Le facteur décisif dans la généralisation des « relations publiques » réside cependant pour Normand Baillorgeon dans la mise en place en 1917 de la Commission on Public Information, dite « Commission Creel » du nom du journaliste qui la dirigeait, par le président Wilson, et dont l’objectif était de convaincre la population américaine, jusque là majoritairement réticente, de la nécessité d’une entrée en guerre. Ce « laboratoire de propagande moderne » réunissant journalistes, intellectuels et publicistes réussit au-delà de toutes espérances, et ce fut le début des campagnes de masse telle que nous les connaissons encore et plus que jamais aujourd’hui.

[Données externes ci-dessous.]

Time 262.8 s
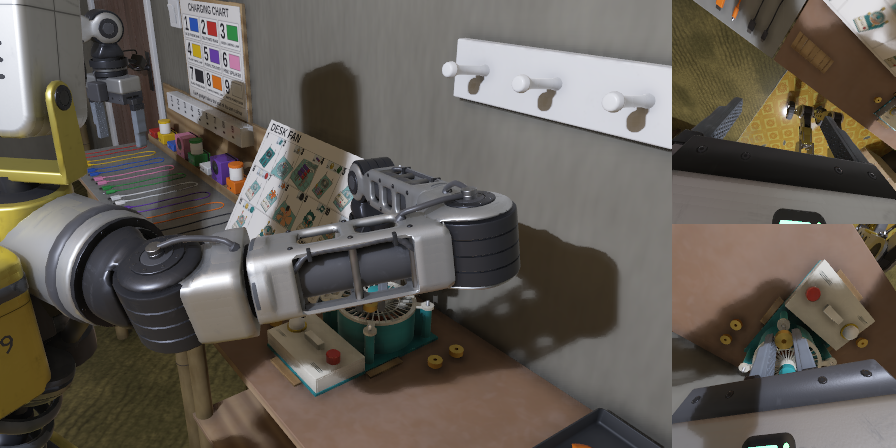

Le texte de Bernays constitue ainsi un véritable manuel de « relations publiques » destiné tout à la fois à transmettre un certain nombre de techniques de propagande, mais aussi à convaincre les incrédules des vertus. Paradoxalement, le texte n’est pas faire écho aux écrits postérieures de Noam Chomsky, qui eux, dénoncent pourtant radicalement cette « fabrique du consentement » [3] !

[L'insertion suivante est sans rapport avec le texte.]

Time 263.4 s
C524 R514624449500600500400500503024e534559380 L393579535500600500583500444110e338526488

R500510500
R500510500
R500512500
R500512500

Ainsi, le texte de Bernays commence par ces mots explicites : « la manipulation consciente, intelligente, des opinions et des habitudes organisées des masses joue un rôle important dans une société démocratique. Ceux qui manipulent ce mécanisme social imperceptible forment un gouvernement invisible qui dirige véritablement le pays ». Mais c’est pour mieux justifier ensuite, tout au long du texte, l’existence de ce « gouvernement invisible », dont Edward Bernays a cependant la justesse de remarquer que son pouvoir s’exerce davantage sous la forme d’interactions coordonnées a posteriori par la convergences d’intérêts -Bourdieu parlait de « connivence »- que celle d’un complot savamment organisé (« le plus souvent, nos chefs invisibles ne connaissent pas l’identité des autres membres du cabinet très fermé auquel ils appartiennent » - on remarquera au passage que -par modestie ?-, il ne s’inclut pas dans le lot).

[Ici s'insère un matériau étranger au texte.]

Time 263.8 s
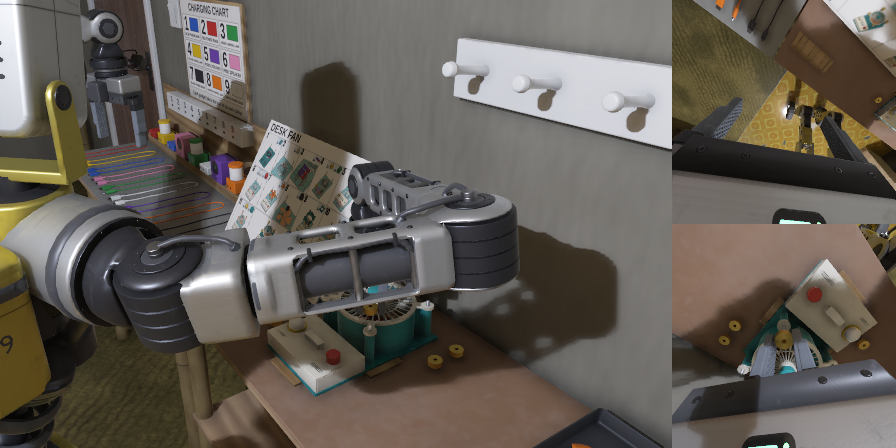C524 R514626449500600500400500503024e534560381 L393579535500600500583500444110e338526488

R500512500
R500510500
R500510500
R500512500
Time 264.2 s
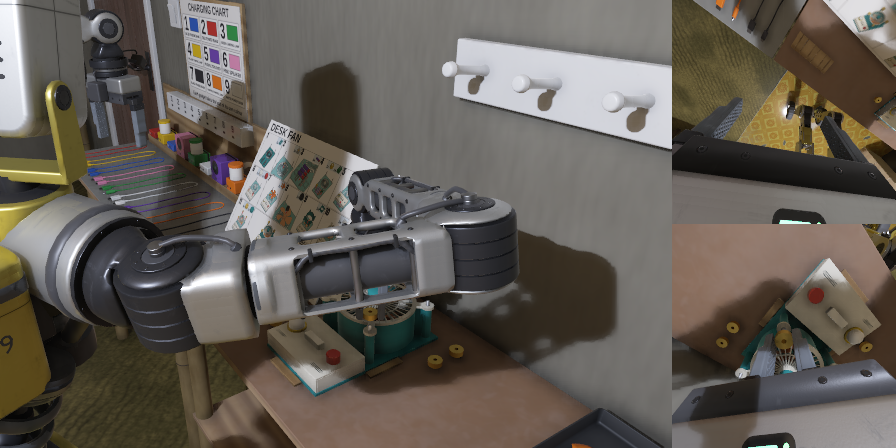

Bernays remarque cependant que si la manipulation de l’opinion a toujours existé sous diverses formes de la part des gouvernants, celle-ci a pris un tour nouveau avec l’avénement de ce qu’il baptise « la nouvelle propagande », qu’il décelle, exemples à l’appui, dans la moindre coupure de presse. C’est paradoxalement l’élévation du niveau d’instruction qui a permis, non pas au peuple de s’émanciper, mais à une minorité d’influencer la majorité bien plus efficacement que ne pouvaient le faire les monarques absolutistes des époques antérieures.

Les « nouveaux propagandistes » dont il s’efforce ensuite de dresser le portrait sont ainsi plutôt des « hommes de l’ombre », dont il détaille la liste pour l’époque : présidents de groupes d’intérêt en tous genres, écrivains, journalistes, producteurs, mais aussi ecclésiastiques populaires, financiers ou sportifs de haut niveau. En somme, ceux que nous appellerions aujourd’hui des « leaders d’opinion ». Et Bernays d’insister ensuite sur l’importance d’influencer ces « modèles », et plus généralement tous ceux qui sont un tant soit peu suivis dans leur comportement, postulant un grégarisme marqué au sein de la population. Ainsi écrit-il que « dans maints domaines de la vie quotidienne où nous croyons disposer de notre libre-arbitre, nous obéissons à des dictateurs redoutables ». Un certain pressentiment du concept d’« habitus » développé plus tard par Bourdieu, et plus particulièrement de la détermination sociale des goûts.